Secretary Duncan, both you and President Obama have spoken numerous times about the importance of investing in our schools, teachers and students. The children of Philadelphia need your support now.

On behalf of the students, educators and families of Philadelphia, we ask you to publicly intervene. Reach out to Gov. Corbett and the state Legislature to seek additional funding for Philadelphia’s schools. Do not let them die. The children of Philadelphia need your help. Do not let them down.

Sincerely,

Randi Weingarten
President, American Federation of Teachers

Diane Ravitch
Historian, New York University

A reader explains why the Philadelphia All-City High School Orchestra is being closed and who should rescue it:

“Actually, philanthropy wouldn’t help. The orchestra is endangered because classroom instrumental music instruction has been eliminated from the budget (hence, no musicians to play in it). The cut was among those made to close a $300 million budget deficit caused largely by state cuts that fell particularly hard on the poorest districts. This is precisely the kind of problem that does not have a private solution but requires a public commitment to public education. (Though I wouldn’t be surprised if there isn’t a raft of charter applications for schools specializing in instrumental music).”

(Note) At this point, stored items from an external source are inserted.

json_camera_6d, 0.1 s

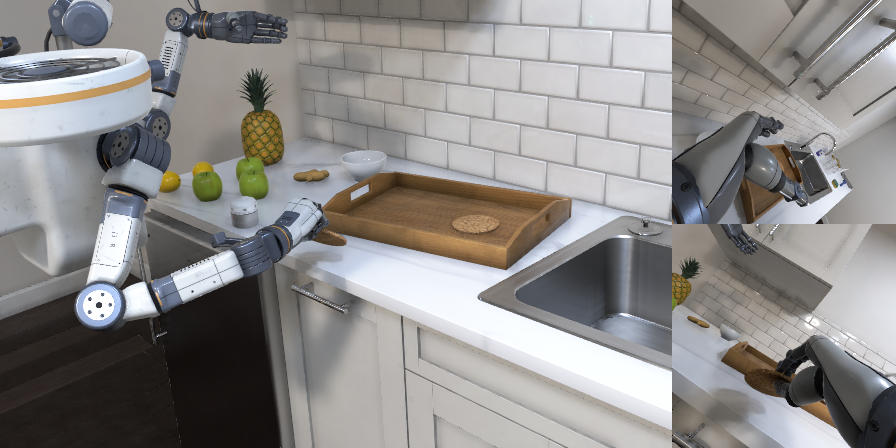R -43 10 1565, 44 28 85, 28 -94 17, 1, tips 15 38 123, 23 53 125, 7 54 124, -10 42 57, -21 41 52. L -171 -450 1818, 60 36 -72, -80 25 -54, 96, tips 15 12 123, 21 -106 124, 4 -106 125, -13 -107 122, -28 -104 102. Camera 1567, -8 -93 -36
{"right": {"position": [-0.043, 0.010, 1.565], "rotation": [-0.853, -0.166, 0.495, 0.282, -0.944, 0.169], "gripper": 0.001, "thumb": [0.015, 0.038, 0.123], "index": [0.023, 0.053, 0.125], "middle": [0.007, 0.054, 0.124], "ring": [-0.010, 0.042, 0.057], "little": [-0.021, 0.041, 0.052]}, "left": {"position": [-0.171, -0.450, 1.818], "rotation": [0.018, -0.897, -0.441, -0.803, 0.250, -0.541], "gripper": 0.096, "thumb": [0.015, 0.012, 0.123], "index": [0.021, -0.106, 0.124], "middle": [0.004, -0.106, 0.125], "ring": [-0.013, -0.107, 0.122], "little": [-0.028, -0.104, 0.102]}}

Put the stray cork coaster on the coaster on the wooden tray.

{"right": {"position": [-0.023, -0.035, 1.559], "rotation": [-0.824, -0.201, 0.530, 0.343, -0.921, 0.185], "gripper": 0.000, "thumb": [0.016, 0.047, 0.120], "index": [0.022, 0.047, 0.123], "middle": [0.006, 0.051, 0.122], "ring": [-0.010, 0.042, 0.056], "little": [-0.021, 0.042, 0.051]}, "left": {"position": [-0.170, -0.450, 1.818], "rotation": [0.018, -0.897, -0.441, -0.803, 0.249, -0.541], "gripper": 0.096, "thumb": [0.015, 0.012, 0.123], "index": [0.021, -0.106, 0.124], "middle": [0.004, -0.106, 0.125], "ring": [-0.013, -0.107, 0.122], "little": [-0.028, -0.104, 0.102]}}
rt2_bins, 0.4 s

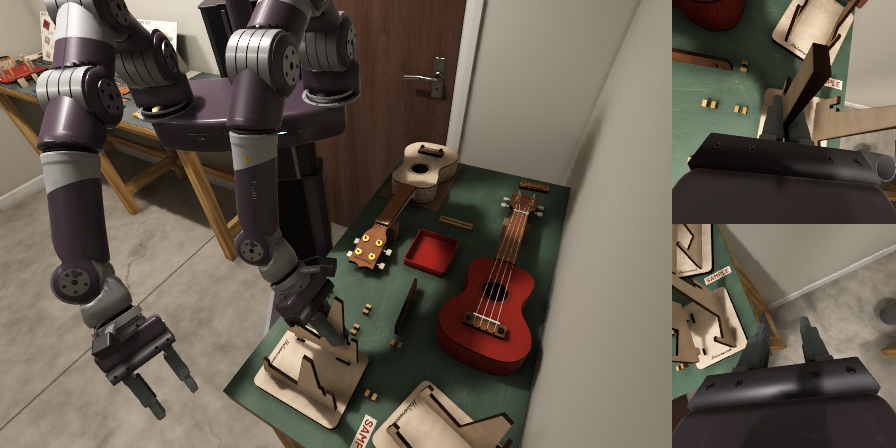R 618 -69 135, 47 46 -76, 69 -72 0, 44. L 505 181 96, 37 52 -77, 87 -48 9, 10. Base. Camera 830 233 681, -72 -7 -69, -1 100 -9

North Carolina has been cutting the budget of public schools, but there is always plenty for Teach for America in states with a rightwing legislature and governor. The state is increasing class sizes and eliminating the NC Teaching Fellows program, among many other cuts.

A reader sends this comment:

“In North Carolina, the state has invested four million dollars in TFA despite getting rid of teacher assistants, cutting supplements for teachers for advanced degrees, eliminating class caps, and other misguided policies that will spell disaster for public schools. From Senate Bill 402

“Teach For America
$5,100,000

Current state support is $900,000. State support to increase by $5,100,000 to establish a TFA program in the Triad region, grow in the southeastern region, targeted subject specific recruitment and the assumption of management responsibilities for the NC Teacher Corps beginning 2014-15.”